Lauro abrió tanto los ojos como le fue posible, pues no daba crédito a lo que escuchaba. Incluso creyó que se trataba de una broma; pero cuando volvió a mirar los ojos del oficial, entendió que hablaba muy en serio. En ese momento, recordó que ya sus compañeros le habían contado de estos abusos en Durango. 

Insistió, pues, en que la documentación estaba en regla y que ya se le hacía tarde para descargar el flete. 

–Hágale como quiera, mi buen. Sus papeles aquí se quedan hasta que compruebe que son los correctos.

–Y cómo quiere que lo compruebe si justamente esos son los papeles. Qué más prueba quiere. 

–Ya le dije. Nosotros tenemos todo el tiempo del mundo. Si quiere ya irse, pues nomás demuestre que dice la verdad o nos ponemos de acuerdo y listo. 

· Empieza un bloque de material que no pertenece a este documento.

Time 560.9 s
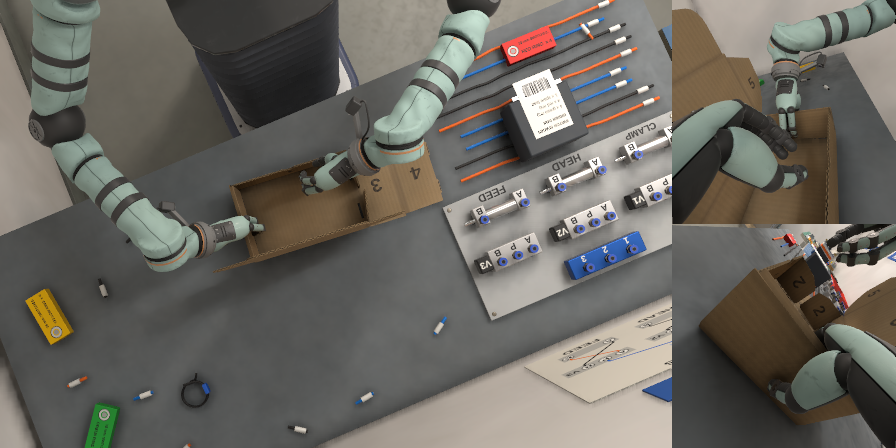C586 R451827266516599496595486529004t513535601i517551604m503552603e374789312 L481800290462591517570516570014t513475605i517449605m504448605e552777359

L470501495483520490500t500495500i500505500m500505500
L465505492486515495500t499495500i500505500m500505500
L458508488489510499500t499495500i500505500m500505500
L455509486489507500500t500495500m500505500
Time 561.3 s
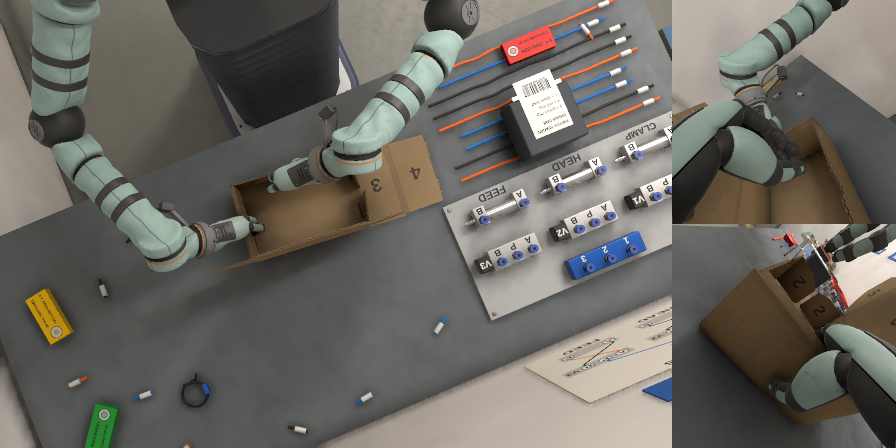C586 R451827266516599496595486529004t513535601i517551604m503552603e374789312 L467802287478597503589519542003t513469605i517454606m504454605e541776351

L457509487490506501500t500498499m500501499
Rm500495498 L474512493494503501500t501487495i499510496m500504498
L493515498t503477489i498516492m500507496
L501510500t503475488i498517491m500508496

–¿Ponernos de acuerdo? Pues yo nomás traigo 200 pesos.

–No, pues tampoco nos falte al respeto. Ya así para dejarlo ir rápido mínimo son 2,000. 

–No, pues de dónde. Imposible. Y menos por un invento de ustedes. Mejor le llamo a mi patrón, para que mande a alguien. Al fin todos sabemos lo que pasa aquí. Todo está en regla. 

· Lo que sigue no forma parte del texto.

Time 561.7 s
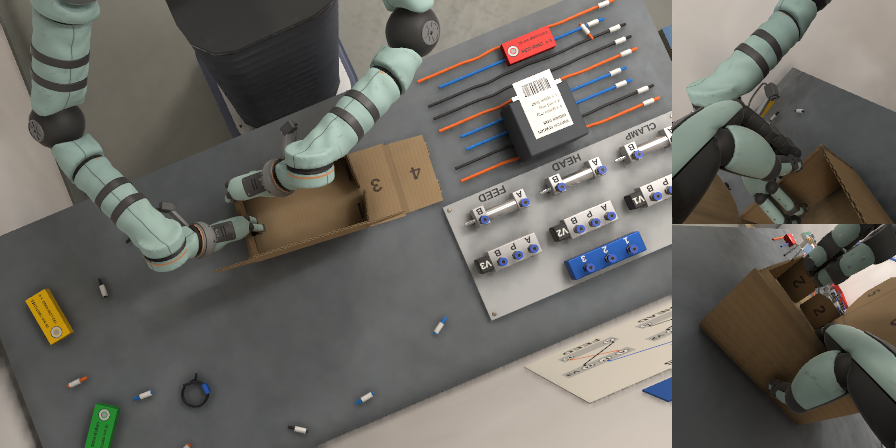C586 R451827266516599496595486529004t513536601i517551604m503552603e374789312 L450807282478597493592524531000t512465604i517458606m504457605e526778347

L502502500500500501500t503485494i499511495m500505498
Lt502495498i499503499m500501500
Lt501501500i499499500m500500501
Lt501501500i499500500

–Ándele, pues. Llame y les pregunta, dígales que también nos pueden transferir. Aquí mismo traemos la aplicación del banco en el teléfono. Nomás nos dice y le pasamos el número de tarjeta. 

Se comunicó a la empresa para explicar la situación. Le preguntaron cuánto le estaban pidiendo. Hicieron cuentas y sopesaron los pros y contras. Dos mil pesos era menos dinero que la multa que debían pagar al cliente por el retraso. Mucho menos. 

Con resignación, Lauro le pidió al policía el número para transferir. En cinco minutos le devolvieron los papeles y, frustrado, tomó su camino. Se fue sumando en la mente lo que habrían de ganar los policías con los más de 10 vehículos que tenían en el falso retén. 

Él perdió casi media hora, la empresa perdió 2,000 pesos y todo continuaba. Sonrió con burla pensando en la falta de justicia, pero ya debía apurarse con la entrega. 

De modo que muy rápido se le olvidó el asunto, ya que sabía que, desafortunadamente, esto también es parte de la vida en esta remota Autopista del Sur.